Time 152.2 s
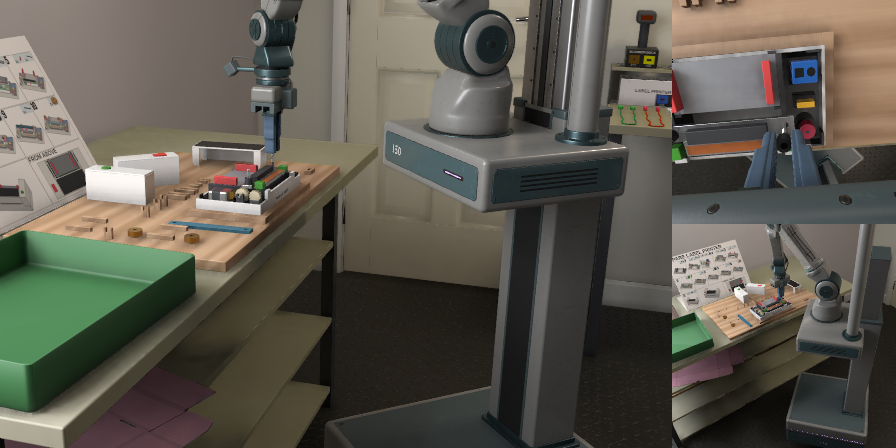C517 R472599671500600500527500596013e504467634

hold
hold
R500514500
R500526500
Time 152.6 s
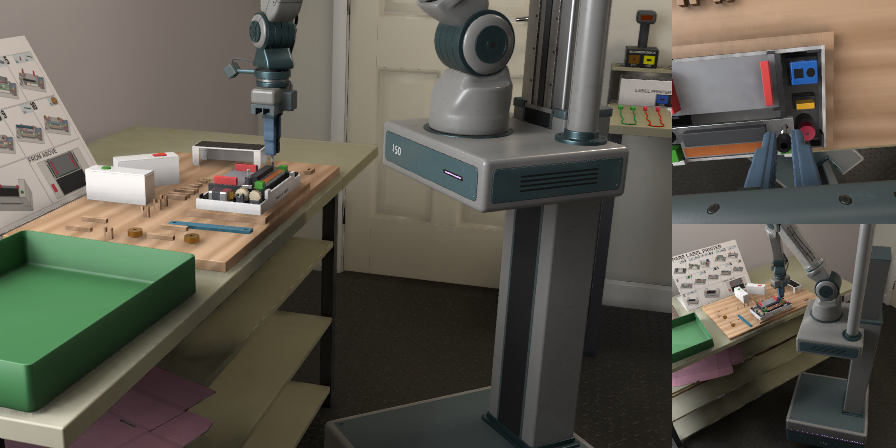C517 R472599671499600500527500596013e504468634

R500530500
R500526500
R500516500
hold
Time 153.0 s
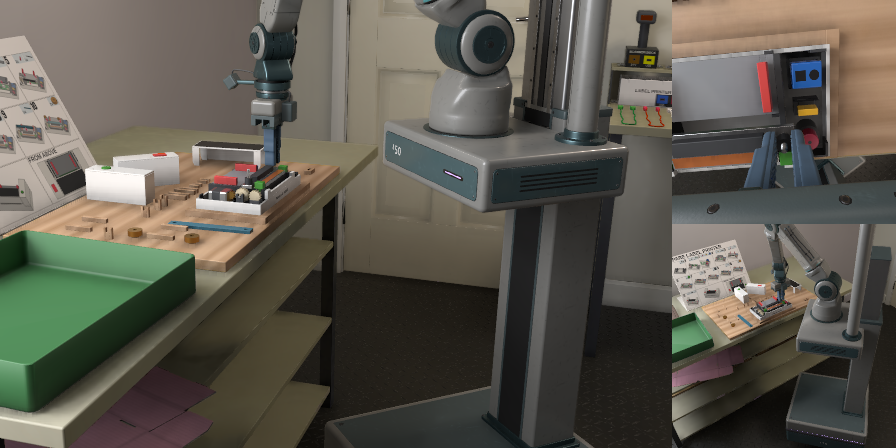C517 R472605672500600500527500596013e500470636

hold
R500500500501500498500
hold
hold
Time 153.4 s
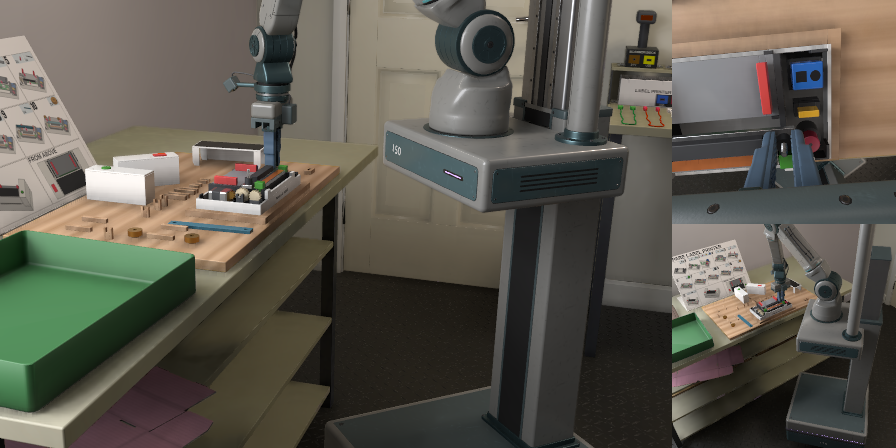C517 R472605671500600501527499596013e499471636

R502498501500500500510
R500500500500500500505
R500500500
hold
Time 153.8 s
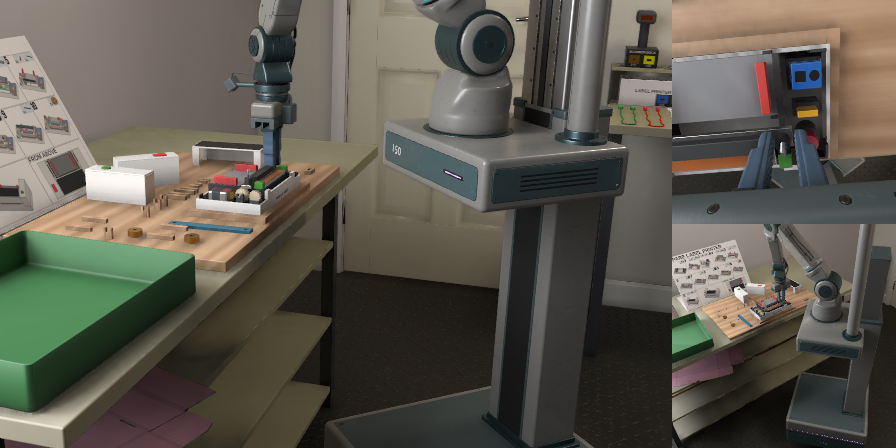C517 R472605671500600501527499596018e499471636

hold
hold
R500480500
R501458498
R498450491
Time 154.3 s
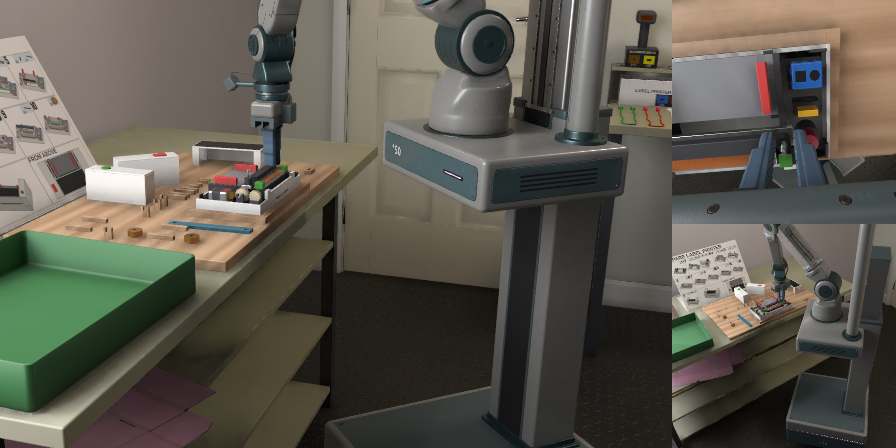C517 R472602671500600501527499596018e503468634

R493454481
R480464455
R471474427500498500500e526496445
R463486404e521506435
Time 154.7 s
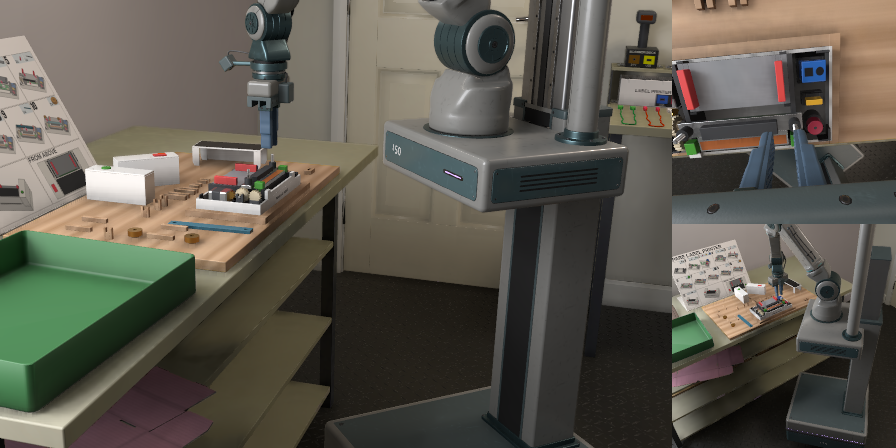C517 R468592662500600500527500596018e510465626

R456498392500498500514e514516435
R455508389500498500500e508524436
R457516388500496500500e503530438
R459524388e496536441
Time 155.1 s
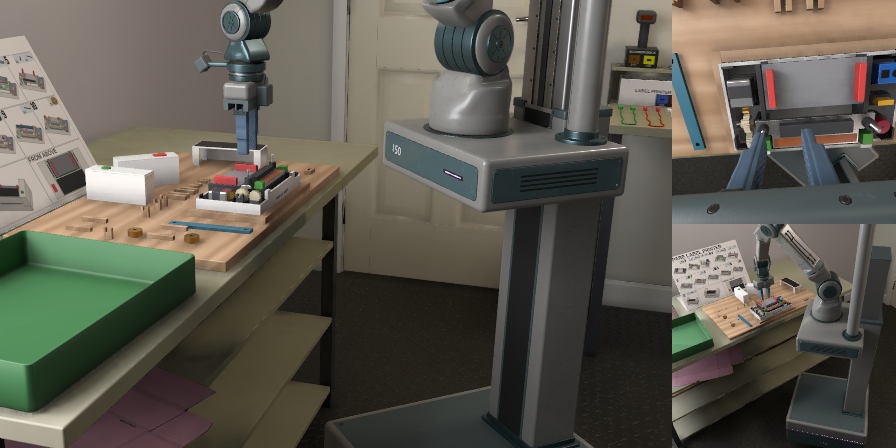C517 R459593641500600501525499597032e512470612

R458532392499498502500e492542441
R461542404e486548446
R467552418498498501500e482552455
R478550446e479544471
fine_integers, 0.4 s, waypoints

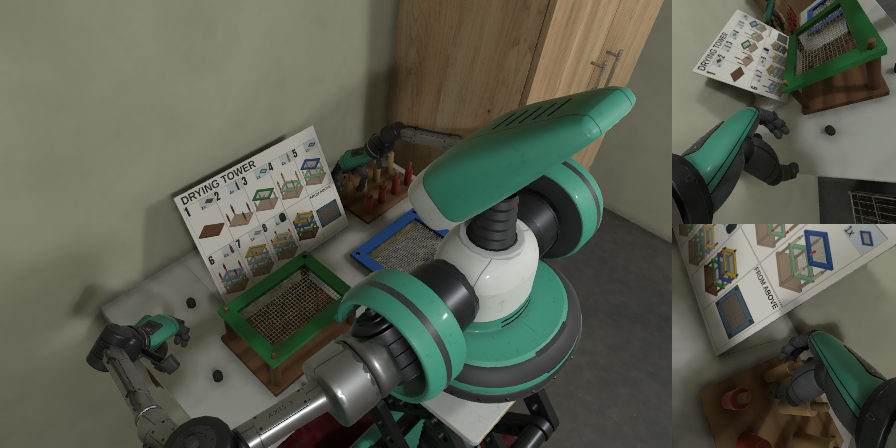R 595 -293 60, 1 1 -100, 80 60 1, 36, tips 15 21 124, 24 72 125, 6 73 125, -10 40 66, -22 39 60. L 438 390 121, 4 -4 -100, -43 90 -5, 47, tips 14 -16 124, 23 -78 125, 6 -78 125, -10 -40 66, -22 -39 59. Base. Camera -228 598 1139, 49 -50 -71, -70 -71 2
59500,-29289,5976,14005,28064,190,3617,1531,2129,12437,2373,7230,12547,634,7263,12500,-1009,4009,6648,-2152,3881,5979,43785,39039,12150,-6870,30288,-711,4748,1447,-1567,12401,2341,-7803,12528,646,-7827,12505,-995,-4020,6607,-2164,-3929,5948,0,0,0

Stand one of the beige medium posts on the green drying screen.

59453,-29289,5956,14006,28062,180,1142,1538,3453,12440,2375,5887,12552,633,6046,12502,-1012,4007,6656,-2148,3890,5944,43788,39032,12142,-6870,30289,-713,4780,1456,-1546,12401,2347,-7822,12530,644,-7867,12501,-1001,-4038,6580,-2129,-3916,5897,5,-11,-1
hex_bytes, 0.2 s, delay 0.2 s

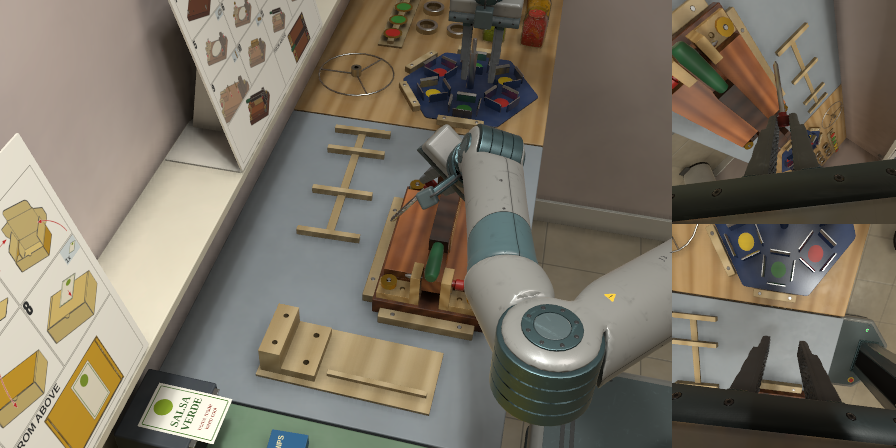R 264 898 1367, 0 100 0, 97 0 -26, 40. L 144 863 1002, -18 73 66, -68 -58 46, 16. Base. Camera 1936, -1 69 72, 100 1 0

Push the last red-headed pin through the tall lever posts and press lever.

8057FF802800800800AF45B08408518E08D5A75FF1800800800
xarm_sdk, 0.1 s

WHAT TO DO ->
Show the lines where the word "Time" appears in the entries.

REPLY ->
Time 152.2 s
Time 152.6 s
Time 153.0 s
Time 153.4 s
Time 153.8 s
Time 154.3 s
Time 154.7 s
Time 155.1 s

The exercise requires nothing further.